De Oro Devices, a Cal Poly student-run company, has raised $150,000 since participating in the 2018 SLO HotHouse Accelerator Program to get their medical device on the market by 2020.
The device, called Gaitway, helps Parkinson’s disease patients with a common symptom called freezing of gait. According to Parkinson’s Foundation, freezing of gait causes patients to feel like they cannot walk or move due to a lack of connection between the body and the brain.
De Oro Devices Chief Executive Officer Sidney Collin, a biomedical engineering senior, began working on Gaitway as a project for the Cal Poly Quality of Life Plus club. The goal was to help a local veteran with Parkinson’s disease find a solution for freezing of gait.
“The reason that it turned into a company was because I realized there were so many more people that needed this device,” Collin said.
Collin and the De Oro team — business administration senior Adam Schwartz and co-founder and biochemistry senior William Thompson — worked to find a way to reestablish the connection between the body and brain, allowing patients to walk again.
“We took the most effective audio and visual cues and combined [them] into one single device that can attach onto any cane or a walker,” Collin said.
De Oro Devices was chosen by Cal Poly’s Center for Innovation and Entrepreneurship as one of eight startup companies to participate in the HotHouse Accelerator Program that took place over the summer.
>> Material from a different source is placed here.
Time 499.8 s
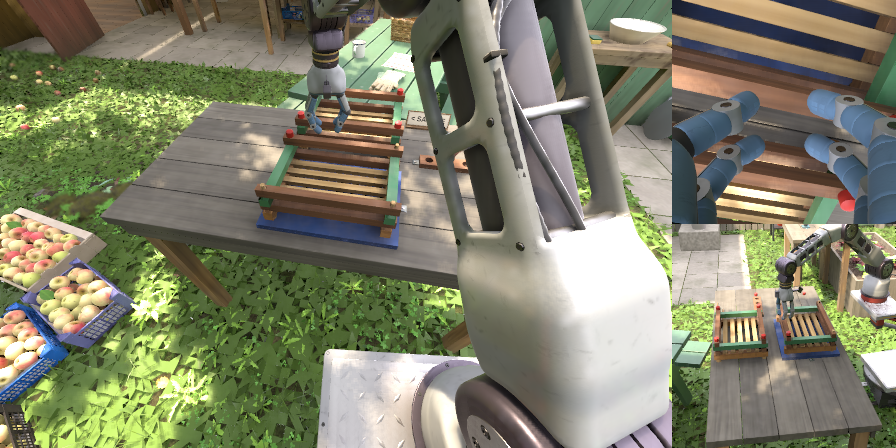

Each company received $10,000 in funding, access to mentors and office space at the HotHouse located in downtown San Luis Obispo.
De Oro Devices received funding from four investors on Demo Day, the final day of the Accelerator program.
The company continues to fundraise and develop its product. Its next step is moving the prototype out to local patients for feedback. Gaitway is the first device in a line of products to help improve quality of life.
“There are so many people who are having their independence taken away from them because they don’t have a way to be able to walk by themselves,” Collin said. “I just realized no one else is going to do this, so I will.”